- Halit Ziya'dan sonra Servet-i Fünun romanının en önemli ismidir.
- Eserlerinde Servet-i Fünun anlayışına uygun romantik aşkları, duyguları, hayalleri, kişilerin iç dünyasını, hüzün ve karamsarlık konularını işlemiştir. Eserlerinde toplumsal konulara yer vermemiştir.
- Romanlarında, psikolojik tahlillere önem vermiş ve bunda başarılı olmuştur. Çevre ve kişi betimlemelerine pek önem vermemiştir.
- Halit Ziya'nın etkisinde kalan yazar, gerek roman tekniği gerek dil ve anlatımının sağlamlığı bakımından onun kadar başarılı olamamışsa da daha sade bir dil kullanmıştır.
- Roman ve öykülerinde kendi hayatından kesitler vardır.
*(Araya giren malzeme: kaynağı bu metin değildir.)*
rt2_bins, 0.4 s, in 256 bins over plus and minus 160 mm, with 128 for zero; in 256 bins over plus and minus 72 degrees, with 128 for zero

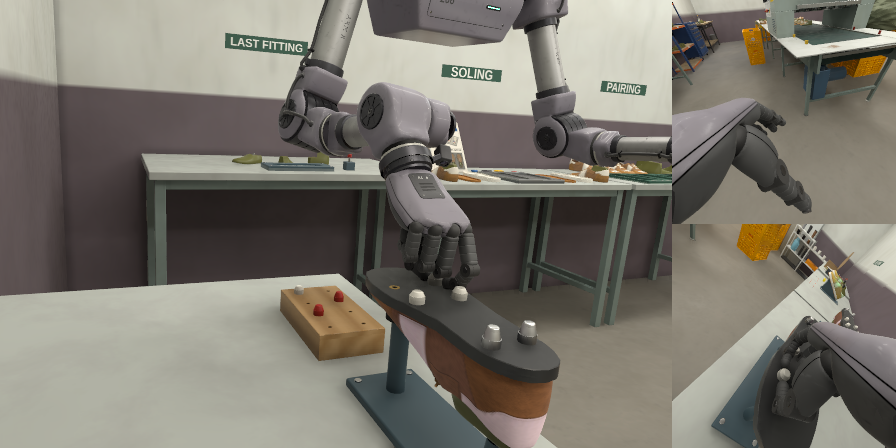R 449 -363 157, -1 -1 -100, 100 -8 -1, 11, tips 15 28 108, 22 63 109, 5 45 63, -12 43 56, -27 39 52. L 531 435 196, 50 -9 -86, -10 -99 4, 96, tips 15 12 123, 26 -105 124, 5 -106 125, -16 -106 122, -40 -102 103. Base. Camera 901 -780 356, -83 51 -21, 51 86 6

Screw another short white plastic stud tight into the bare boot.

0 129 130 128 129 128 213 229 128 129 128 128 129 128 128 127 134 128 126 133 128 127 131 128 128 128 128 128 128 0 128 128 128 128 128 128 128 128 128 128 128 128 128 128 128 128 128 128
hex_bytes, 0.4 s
Eserlerindeki kahramanlar aracılığıyla duygu ve düşüncelerini anlatmıştır.
- Realizm ve natüralizmden etkilense de aşk, sevgi konularını işlediği için eserlerinde romantizmin de etkisi vardır.
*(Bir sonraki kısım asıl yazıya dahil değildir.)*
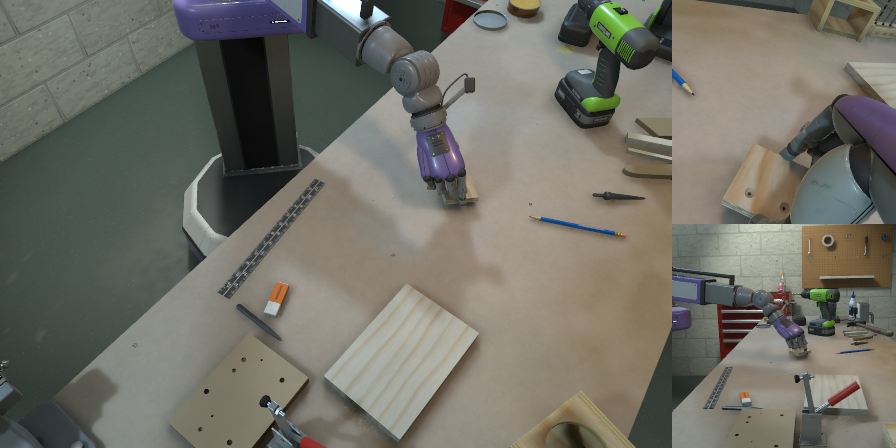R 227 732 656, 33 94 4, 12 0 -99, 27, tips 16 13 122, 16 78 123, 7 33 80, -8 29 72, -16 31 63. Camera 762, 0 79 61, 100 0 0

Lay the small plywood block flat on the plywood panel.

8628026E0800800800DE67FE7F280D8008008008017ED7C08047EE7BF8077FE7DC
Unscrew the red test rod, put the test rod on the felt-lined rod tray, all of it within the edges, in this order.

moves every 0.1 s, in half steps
- Türk edebiyatının ilk psikolojik romanı sayılan "Eylül" en ünlü romanıdır.
Yapıtları
Roman: Eylül, Ferda-yı Garam, Genç Kız Kalbi, Karanfil ve Yasemin, Define, Böğürtlen, Halas, Kan Damlası, Son Yıldız
Öykü: Kadın İsterse, Âşıkane, Bir Aşkın Tarihi, Son Emel, İhtizar, Pervaneler Gibi
Mensur Şiir: Siyah İnciler
Tiyatro: Sansar, Pençe, Cidal
Eylül: Edebiyatımızdaki ilk psikolojik romandır. Mutlu bir evlilik sürmelerine karşın eşi Süreyya Bey'in arkadaşı Necip Bey ile gizli bir aşk yaşayan Suat Hanım'ın çıkmazları, dönemine göre oldukça derin ve ayrıntılı bir psikolojik yaklaşımla ele alınmıştır. Bu özelliğinden ötürü Eylül, Türk edebiyatının ilk psikolojik romanı kabul edilmektedir.
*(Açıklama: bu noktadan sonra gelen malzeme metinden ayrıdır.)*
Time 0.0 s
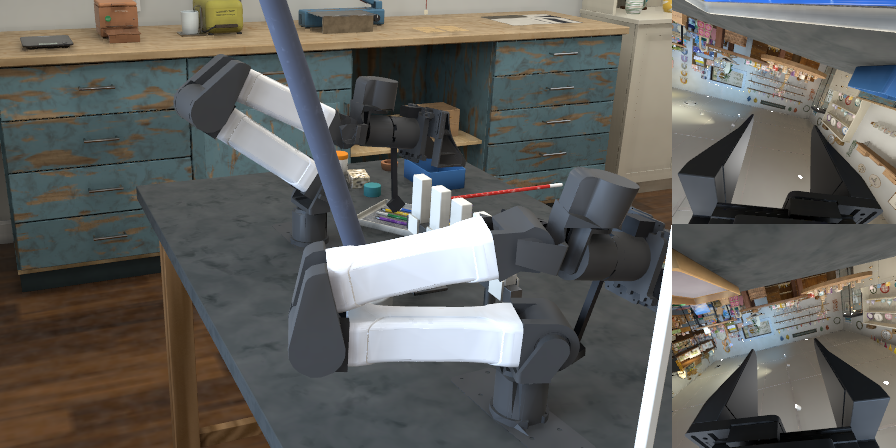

BÂRÂN-I BAHAR (BAHAR YAĞMURU)
Bir gün gelir, müzeyyen ağaçlar, şuh çiçekler, yeşil çayırlar bir nefha-i müncemide-i şitâ ile kuruyarak, solarak, sarararak harap olurlar; yapraklar düşer, çiçekler teverrüm eder, çayırlar çatlar: Tabiat ölür. Fakat sonra bir gün, hınçlı yağmurlardan sonra yine bir gün bu ağaçlar çiçeklenir, çayırlar titreşerek serpilirler; bir hayat-ı nev, bir ra'şe-i zindegî, bir taravet-i emel gelir: Yeniden bahar olur. Benimde de müzeyyen ümidlerim, nihayet-siz emellerim, mes'ud aşıklarım; gizli kederlerin, gayr-i mahsûs elemlerin dest-i kahrında kurudu, soldu, sarardı: Ruhum öldü. Fakat benim ruhumun, benim zavallı ruhumun baharı gelmiyor. Bir gün gelir; süslü ağaçlar, şuh çiçekler, yeşil çayırlar bir kışın dondurucu soluğu ile kuruyarak, solarak, sarararak harap olurlar; yapraklar düşer, çiçekler sararır, çayırlar çatlar: Tabiat ölür. Fakat sonra bir gün, hınçlı yağmurlardan sonra yine bir gün bu ağaçlar çiçeklenir, çayırlar titreşerek serpilirler; yeni bir hayat, bir canlılık titreyişi, bir emel tazeliği gelir: Yeniden bahar olur. Benim de süslü ümitlerim, sonsuz emellerim, mutlu aşklarım; gizli kederlerin, hissedilemez elemlerin kahredici elinde kurudu, soldu, sarardı: Ruhum öldü. Fakat benim ruhumun, benim zavallı ruhumun baharı gelmiyor.